In the book Influence by Robert Cialdini, chapter two addresses reciprocation. Cialdini starts this chapter by giving us an example of what he calls “the rule for reciprocation. This rule says that we should try to repay, in kind, what another person has provided us.” (Cialdini, 17) This rule is a basis for this chapter and is exemplified many ways as Cialdini goes into detail regarding reciprocity. An important idea of the reciprocity rule is that after the act presented by someone “we are obligated to the future repayment of favors, gifts, invitations, and the like.” (Cialdini, 17-18) The rule of reciprocity is one that has been embedded in us and aligns with our human nature. Cialdini goes into the idea that even the liking of someone does not affect reciprocity negatively when it comes to favors and reciprocation. After an experiment explained in chapter two about the idea of liking Cialdini says that “the rule for reciprocity was so strong that it simply overwhelmed the influence of a factor-liking for the requester- that normally affects the decision to comply.” (Cialdini, 21)

Through the Jane the Virgin example given in the first paragraph, I explain the way the rule of reciprocity is seen in this specific episode. We can directly see what Cialdini would describe as reciprocity as Rafael repays Michael for what he provided them with, with an outstanding honor for his outstanding act of heroism.

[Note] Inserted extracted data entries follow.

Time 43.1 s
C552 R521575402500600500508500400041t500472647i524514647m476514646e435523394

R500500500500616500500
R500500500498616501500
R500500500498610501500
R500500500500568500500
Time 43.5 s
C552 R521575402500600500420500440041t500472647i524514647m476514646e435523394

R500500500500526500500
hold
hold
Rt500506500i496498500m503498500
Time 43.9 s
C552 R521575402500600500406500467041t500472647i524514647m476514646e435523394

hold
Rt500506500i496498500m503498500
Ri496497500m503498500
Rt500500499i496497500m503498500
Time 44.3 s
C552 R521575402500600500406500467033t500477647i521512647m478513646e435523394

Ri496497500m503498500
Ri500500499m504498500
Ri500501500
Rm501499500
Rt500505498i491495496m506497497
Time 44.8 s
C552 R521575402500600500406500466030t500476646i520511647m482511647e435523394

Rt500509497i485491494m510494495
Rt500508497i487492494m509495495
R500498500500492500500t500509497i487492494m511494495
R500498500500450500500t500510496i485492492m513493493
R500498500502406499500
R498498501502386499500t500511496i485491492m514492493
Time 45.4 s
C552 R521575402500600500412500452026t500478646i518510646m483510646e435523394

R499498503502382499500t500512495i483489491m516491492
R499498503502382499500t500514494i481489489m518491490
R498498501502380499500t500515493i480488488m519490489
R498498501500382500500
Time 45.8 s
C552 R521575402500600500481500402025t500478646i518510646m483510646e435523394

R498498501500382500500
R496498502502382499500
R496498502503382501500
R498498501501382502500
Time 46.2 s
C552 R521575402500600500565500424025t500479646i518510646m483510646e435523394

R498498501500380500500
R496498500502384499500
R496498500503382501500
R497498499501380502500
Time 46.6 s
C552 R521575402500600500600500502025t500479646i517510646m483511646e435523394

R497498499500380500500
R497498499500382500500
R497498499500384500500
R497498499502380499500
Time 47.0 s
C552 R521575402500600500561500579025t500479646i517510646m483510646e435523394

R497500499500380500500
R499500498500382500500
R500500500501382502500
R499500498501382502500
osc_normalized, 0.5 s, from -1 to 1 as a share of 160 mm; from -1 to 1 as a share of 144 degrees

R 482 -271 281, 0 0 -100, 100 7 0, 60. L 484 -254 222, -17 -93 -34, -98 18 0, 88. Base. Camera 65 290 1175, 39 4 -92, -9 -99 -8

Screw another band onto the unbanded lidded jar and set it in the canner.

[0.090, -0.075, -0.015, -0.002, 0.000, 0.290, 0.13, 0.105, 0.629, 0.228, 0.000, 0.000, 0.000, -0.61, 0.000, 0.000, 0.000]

There was a certain amount of obligation to repay him and this was a way he felt he could do so. As mentioned in the Cialdini chapter, the rule of reciprocity also includes the obligation we feel to return whatever was received. I also mentioned that Rafael does not like Michael. They have both been fighting over Jane’s love and in turn have turned into enemies in a sense. But, in this scene we see Rafael asking Michael to be the godfather, despite their issues. This also directly relates to what was mentioned in the Cialdini chapter being that the urge to reciprocate can be extremely effective even when we do not like someone. Not liking someone does not change the way we see the rule of reciprocity. The episode of Jane the Virgin while fictional still displays the very real ideas that we see every day in society through the rule of reciprocity.